Tevah, Arhida Synagogue, Istanbul

The Ahrida Synagogue is the oldest continuously active synagogue in Istanbul. Founded in the fifteenth century by Jews from the Macedonian city of Ohrid, it is also incontestably the most beautiful. The synagogue has kept the name of the small Romaniote community that established it, even though this community was absorded by Jews arriving from the Iberian Peninsula, who gave the temple its splendor. According to legend, the false Messiah Sabbataï Zevi once preached here.

The main building was rebuilt at the end of the seventeenth century and restored several times thereafter, each time keeping the general outlines of the original design. The large rectangular prayer hall is crowned by a wooden dome, and its ceiling is painted with elegant, typically Ottoman floral motifs. Resplendent with eight columns and ten large windows, the synagogue is luminous. The most recent large-scale restorations, completed in 1992, have returned the hall to its former design, most notably by getting rid of the women’s balcony. As in earlier times, women follow the service from an adjacent hall separated from the main worship space by perforated panels. A unique tevah stands in the center of the hall. Made of varnished wood in the form of a ship, it represents Noah’s Ark and also explicitly evokes the caravels that carried Jews fleeing Spain. The prow points toward the aron, which features magnificent ivory and mother-of-pearl inlaid wood doors. Two other buildings are located in the garden, the Midrash and a heavy stone and brick structure, the old odjara. The latter today serves as a hospice.

Entrance of Yanbol Synagogue, Istanbul

Several hundred feet from the Ahrida Synagogue stands the  Yanbol Synagogue, the other main synagogue preserved in Balat. Bearing the name of the small city in Bulgaria where the members of the founding community originated, the synagogue was rebuilt in the eighteenth century and restored several times subsequently. Illuminated by its numerous windows, the large hall is crowned by an elegant wooden ceiling decorated with floral and other motifs. The capitals of the columns are finely carved and painted. The tevah in the middle of the hall faces the aron, whose wooden doors are inlaid with mother-of-pearl and ivory like those of the Ahrida Synagogue.

Nearby, at the corner of Feruh Kahya and Mahkme Alti streets, you can visit the old  cavus Hammami, frequented by Jews of the quarter, who called it “el bano de Balat”. In both the men’s and women’s areas of the facility, there is a basin reserved as a mikvah for purification.

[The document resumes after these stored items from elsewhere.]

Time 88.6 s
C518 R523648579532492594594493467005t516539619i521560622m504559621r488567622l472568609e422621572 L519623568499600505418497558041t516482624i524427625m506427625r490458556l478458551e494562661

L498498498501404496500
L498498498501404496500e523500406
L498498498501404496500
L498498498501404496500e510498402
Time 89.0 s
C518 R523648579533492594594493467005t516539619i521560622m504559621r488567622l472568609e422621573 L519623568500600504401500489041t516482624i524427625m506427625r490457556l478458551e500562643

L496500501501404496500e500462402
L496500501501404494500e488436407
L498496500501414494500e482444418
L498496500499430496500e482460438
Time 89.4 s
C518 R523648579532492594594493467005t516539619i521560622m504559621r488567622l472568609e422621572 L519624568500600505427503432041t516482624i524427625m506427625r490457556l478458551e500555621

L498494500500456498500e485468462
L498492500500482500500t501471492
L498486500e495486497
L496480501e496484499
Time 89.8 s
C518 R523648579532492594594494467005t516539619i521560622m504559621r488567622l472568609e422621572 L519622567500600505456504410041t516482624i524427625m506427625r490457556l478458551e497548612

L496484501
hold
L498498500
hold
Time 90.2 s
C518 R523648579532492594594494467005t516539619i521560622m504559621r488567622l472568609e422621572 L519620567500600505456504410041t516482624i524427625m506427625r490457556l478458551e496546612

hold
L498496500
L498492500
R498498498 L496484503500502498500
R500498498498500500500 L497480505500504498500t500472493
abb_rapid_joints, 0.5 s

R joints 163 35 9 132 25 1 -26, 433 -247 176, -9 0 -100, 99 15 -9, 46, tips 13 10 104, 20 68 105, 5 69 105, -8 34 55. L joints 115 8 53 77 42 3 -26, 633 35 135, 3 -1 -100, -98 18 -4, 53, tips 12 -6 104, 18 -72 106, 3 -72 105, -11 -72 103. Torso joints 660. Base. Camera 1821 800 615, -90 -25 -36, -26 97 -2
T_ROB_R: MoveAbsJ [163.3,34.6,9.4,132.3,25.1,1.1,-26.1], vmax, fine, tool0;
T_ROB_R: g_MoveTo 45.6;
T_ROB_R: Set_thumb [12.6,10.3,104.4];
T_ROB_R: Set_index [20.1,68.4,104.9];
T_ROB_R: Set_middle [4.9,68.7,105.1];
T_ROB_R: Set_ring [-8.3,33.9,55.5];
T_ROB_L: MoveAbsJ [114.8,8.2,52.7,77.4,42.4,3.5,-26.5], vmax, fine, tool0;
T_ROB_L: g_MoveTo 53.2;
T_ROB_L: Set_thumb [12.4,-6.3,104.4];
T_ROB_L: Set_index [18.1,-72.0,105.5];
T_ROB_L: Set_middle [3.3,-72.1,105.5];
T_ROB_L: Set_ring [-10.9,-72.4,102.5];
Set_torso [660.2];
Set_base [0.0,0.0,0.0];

Going back up the hill toward Balat and the Saint Savior in Chora (Kariye Camii), famous for its mosaics, you will come to the impressive  Ichtipol Synagogue. Made completely of wood, the synagogue has a beautiful round stained-glass window bearing two interlaced Stars of David. It was established in the first years of the Ottoman Empire by Jews from the small Macedonian town of Ichtip. Devastated by several fires, it was reconstructed for the last time in 1903. facing at number 63 and 67 on the same street are two beautiful homes notable for their corbelled wooden facades and finely carved decorations. They were once occupied by Jewish families of the area, who, even at that time, had already begun to occupy parts of the neighboring Greek enclave.

Cavus Hammami, Istanbul

The remains of several other synagogues can be found in Balat, sometimes reduced to a simple door, such as that of the Kastoria Synagogue, at 132 Hoca Cakir Street. Along Demir Hisar Street, one can make out the ruined walls of the Eliahuh (at number 231) and Sigri Synagogues. The former Egri Kapi cemetery, which closed in 1839, is now completely abandoned and being devoured by neighboring construction projects. The tombstones bearing inscriptions have been transported to the cemetery in Hasköy on the other side of the Golden Horn.